Thats almost exactly the same thing that I showed above with the photo. Zero for 200 yards, but shot the group at 80 yards, and it hits right where it is supposed to.

But it's not the bullseye, so according to several people on the thread its a miss. :rolleyes:

I.G.B.
 
I have not shot .4 or .3 groups before. Well maybe for a few shots but never over the 20 shots I shoot prone most every weekend in matches.
The 20 shots I fired in slow prone this weekend was only a 200 reduced match and maybe if I had not screwed up and dropped that one 9 out the left just off the 10 ring my group would of stayed under 2" for the day instead of 3". My bad as it was only my first match of the year and it still killed me to drop that 1 point for a lousy 199. It should teach me to pay a little most attention to what the wind is doing and those nasty sudden let offs. But I do have a tendency to drop a few points once in awhile at 600 yards also. My rapid prone sucked also because those 20 shots were only 3" also.
You guys know what I call a good group?
It is when I pull the trigger and I know every time EXACTLY where my shot went on every shot good or bad no matter if I am standing in a 20 mph wind or prone on the ground at the National championships.

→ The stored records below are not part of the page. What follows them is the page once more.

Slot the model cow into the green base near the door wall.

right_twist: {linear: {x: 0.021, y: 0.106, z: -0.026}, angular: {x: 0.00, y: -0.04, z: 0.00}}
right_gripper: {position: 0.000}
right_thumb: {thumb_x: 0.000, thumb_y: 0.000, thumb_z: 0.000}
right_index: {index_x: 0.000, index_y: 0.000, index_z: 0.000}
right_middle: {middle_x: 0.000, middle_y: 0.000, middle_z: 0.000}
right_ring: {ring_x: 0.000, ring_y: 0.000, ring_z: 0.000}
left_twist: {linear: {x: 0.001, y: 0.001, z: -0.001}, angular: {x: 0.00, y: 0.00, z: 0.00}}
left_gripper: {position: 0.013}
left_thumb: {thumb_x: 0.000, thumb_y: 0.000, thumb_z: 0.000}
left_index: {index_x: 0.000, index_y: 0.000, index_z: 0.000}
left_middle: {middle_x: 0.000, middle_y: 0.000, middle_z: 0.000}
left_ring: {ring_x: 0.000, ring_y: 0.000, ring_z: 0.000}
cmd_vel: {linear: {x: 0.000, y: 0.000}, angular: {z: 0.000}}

I believe and I know alot of others that believe the same thing that if I am shooting a rapid prone at 300 yards and my group is like 3" then I stand a whole lot better chance of a good score than the guy shooting a 5" group.
If I miss that wind call or it gusts or lets off during that string and yes I have made a few changes in a string because of that. I know that 1 moa group I just shot or even a 1 1/4 moa will still keep me inside the 10 ring no matter if I missed the wind or had a light change for elevation.

Now I know that what I do is primitive. Laying out in the snow or cold or rain or wind or hot sun on a mat or dirt or grass with just the sling, glove, jacket and OH dang those allfull AR15 sights is not what some of you are considering a test of your metal but Me and a few friends try.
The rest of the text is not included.